4 - Payments are suspended, except those necessary during the ordinary course of business of the merchant. - The pre-assumed contractual obligations shall be performed, with some exceptions established in the Insolvency Law. - Mature debts stop accruing interests. In case of obligations or debts secured by a mortgage or pledge, interests will continue to accrue. - The assets that form part of a business trust (fideicomiso) are not considered part of the estate, and may be separated while in the possession of the debtor. - Performance of executory, preliminary or final contracts shall be complied with by the debtor, unless the conciliator opposes considering that such compliance may harm or diminish the estate. SUSPECT PERIOD.- The Mexican Commercial Insolvency Law prescribes a 270-calendar day suspect period for the review of fraudulent or preferential acts in order to declare them null and void. The abovementioned term may be doubled for subordinated credits. 3. CROSS BORDER INSOLVENCY UNCITRAL MODEL LAW.- Mexico incorporated and adopted the UNCITRAL Model Law on Cross-Border Insolvency in year According to this, all foreign resolutions rendered in insolvency proceedings are recognized. As mentioned before, foreign creditors have the same treatment and priority than domestic creditors. Although Mexico has no international treaties on insolvency, bankruptcy or reorganization matters, it was the first jurisdiction to recognize foreign bankruptcy proceedings under the Model Law and to grant international insolvency cooperation thereto. Actually, the Commercial Insolvency Law incorporated the UNCITRAL Model Law. According to this, it is important to take into consideration the following aspects: - International cooperation may be conducted through Mexican Courts and Mexican representatives. - If a merchant/debtor has an establishment in Mexico, full insolvency proceedings under the Commercial Insolvency Law shall be conducted. Otherwise, foreign proceedings may be recognized in summary proceedings. - Some preventive measures may be granted, upon the request for recognition of the foreign proceedings.

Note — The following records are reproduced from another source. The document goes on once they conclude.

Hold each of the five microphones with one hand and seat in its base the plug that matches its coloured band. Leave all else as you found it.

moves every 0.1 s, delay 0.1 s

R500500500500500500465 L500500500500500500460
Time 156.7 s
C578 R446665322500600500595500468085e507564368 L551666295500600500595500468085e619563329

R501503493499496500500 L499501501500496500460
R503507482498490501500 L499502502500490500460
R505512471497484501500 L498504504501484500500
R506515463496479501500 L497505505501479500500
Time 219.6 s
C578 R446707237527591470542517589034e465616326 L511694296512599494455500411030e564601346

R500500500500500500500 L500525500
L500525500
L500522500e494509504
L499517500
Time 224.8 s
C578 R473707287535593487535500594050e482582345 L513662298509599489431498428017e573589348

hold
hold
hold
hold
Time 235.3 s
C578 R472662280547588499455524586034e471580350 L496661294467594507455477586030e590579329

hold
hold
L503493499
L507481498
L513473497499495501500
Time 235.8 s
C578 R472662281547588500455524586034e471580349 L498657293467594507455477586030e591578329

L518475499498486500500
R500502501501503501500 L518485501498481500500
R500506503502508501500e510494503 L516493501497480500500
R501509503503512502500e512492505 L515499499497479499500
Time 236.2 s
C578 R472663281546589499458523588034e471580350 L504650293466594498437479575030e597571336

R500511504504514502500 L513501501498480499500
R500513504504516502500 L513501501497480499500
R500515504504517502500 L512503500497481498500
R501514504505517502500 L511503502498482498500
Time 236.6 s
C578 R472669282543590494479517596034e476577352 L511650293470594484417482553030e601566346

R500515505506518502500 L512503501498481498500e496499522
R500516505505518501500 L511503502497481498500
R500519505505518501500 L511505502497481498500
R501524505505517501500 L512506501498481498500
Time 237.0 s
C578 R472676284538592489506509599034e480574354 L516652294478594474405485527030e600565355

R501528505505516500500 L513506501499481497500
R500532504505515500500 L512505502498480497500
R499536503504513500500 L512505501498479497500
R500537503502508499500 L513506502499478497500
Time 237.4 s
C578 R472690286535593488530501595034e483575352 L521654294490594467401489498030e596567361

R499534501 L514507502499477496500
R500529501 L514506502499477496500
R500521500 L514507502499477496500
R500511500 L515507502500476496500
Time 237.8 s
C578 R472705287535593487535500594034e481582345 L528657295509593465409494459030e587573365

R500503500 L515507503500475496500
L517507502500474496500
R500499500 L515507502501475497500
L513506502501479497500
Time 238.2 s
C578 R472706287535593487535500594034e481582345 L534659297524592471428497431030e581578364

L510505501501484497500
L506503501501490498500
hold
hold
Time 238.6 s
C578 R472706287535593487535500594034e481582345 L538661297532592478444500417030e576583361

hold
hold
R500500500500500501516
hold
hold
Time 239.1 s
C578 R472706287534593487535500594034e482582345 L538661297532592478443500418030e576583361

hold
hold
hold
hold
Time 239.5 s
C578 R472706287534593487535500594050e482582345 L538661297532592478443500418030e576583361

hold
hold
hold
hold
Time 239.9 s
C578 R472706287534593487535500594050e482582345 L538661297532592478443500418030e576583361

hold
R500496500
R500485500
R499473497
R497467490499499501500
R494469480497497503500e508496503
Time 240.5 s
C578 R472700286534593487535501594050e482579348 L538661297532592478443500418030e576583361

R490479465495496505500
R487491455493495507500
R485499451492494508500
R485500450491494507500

5 - Cooperation and communication between Mexican and foreign courts may be direct, without having to use letters rogatory or any other formalities. - There have been cases for international collaboration in insolvency cases, specifically between Mexican and US Courts - There are some jurisprudential criteria, on cross-border insolvency proceedings and their recognition in Mexico, reiterating that the inclusion of the UNCITRAL Model Law does not contravene public policy principles nor the Mexican Constitution. - The inclusion of the UNCITRAL Model Law has created an effective vehicle for granting protective measures, service of process, taking of evidence abroad, sale of assets, criminal prosecution, among others.